Matthes & Seitz. 2020. 228 S., 22,00 €
Blumen und Kinder: Das waren die Lebensthemen der Hamburger Reformpädagogin Alma de l’Aigle. Ihr besonderes Augenmerk galt der Sonderpädagogik für Lernbehinderte. Der Deutsche Kinderschutzbund wurde von ihr mitbegründet. So leidenschaftlich wie die Liebe zu Kindern war die zu Gärten. Der 8.000 Quadratmeter große Garten, den der Vater angelegt hatte, prägte ihre Kindheit – und ihr weiteres Leben. Von dieser Kindheit erzählt sie in dem Buch „Ein Garten“, das der Matthes & Seitz-Verlag in seiner schönen „Naturkunden“-Reihe neu verlegt hat. Wer mit seinem Garten lebt, der folgt dem Rhythmus der Jahreszeiten besonders intensiv. Der Ziergarten braucht das ästhetische Auge, der Nutzgarten die umsichtig planende und agierende Gärtnerin. Es gibt viel zu lernen in diesem Buch, Gartenwissen, aber auch Vorratshaltung und Küchentipps gehören dazu. Alma de l’Aigle findet für all das eine Sprache, die auf einzigartige Weise das eigene Gemüt zur Ruhe kommen und den Wunsch nach einem Leben im Einklang mit einem Garten – vielleicht auch im vorgerückten Lebensalter – groß werden lässt.

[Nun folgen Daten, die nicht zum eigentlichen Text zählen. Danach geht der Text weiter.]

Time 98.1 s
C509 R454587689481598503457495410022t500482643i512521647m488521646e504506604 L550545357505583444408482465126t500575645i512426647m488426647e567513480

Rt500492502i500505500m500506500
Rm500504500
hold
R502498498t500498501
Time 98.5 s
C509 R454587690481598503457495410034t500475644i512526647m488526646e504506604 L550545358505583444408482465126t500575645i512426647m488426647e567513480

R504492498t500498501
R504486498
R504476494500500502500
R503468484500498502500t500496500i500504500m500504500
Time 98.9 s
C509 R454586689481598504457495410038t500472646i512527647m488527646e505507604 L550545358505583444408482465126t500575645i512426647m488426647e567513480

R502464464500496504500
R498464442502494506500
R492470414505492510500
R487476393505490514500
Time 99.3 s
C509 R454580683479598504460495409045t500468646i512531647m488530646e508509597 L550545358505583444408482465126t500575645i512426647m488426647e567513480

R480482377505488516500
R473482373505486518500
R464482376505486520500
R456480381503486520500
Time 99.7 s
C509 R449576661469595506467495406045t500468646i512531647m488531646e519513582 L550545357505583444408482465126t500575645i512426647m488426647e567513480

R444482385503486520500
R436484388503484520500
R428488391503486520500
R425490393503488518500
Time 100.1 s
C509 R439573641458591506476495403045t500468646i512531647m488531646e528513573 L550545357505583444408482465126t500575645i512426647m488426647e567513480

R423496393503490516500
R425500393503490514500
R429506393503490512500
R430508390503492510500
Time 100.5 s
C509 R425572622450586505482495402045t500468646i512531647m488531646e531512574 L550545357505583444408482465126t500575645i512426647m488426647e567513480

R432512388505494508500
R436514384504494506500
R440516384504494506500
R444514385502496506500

Zürich: Diogenes. 250 S., 22,00 €
Lust auf einen Ausflug an den Laacher See? Und ins Kloster Maria Laach? An der Seite von Moritz Hegers Protagonist Lukas, seit 16 Jahren Benediktiner im traditionsreichen Kloster, lernen wir als LeserInnen gleichsam eine Innensicht des Klosterlebens kennen, das vorwiegend von betagten Mönchen geprägt wird, aber auch des jungen Mönchs Lukas, der eine Art Midlifekrise erlebt, aus der er sich bei seinen täglichen Schwimmrunden im Laacher See zu befreien versucht. Die greisen Mitbrüder wünschen sich Lukas als künftigen Leiter der Klostergemeinschaft. Aber will und kann er das? Dass sein Freund Andreas aus dem Kloster ausgetreten ist und eine Familie gegründet hat, stürzt auch Lukas in ernste Zweifel. Und dann begegnet ihm auch noch Sarah, eine junge Frau, die den Mönch und Mann herausfordert… Moritz Heger hat einen sehr besonderen Roman geschrieben mit einem heute eher ungewöhnlichen Protagonisten, einer eindringlichen Sprache im Stil eines fortgesetzten inneren Monologs – und einer stimmungsvollen Szenerie, die wieder einmal zu besuchen man sich nach der Lektüre unbedingt wünscht.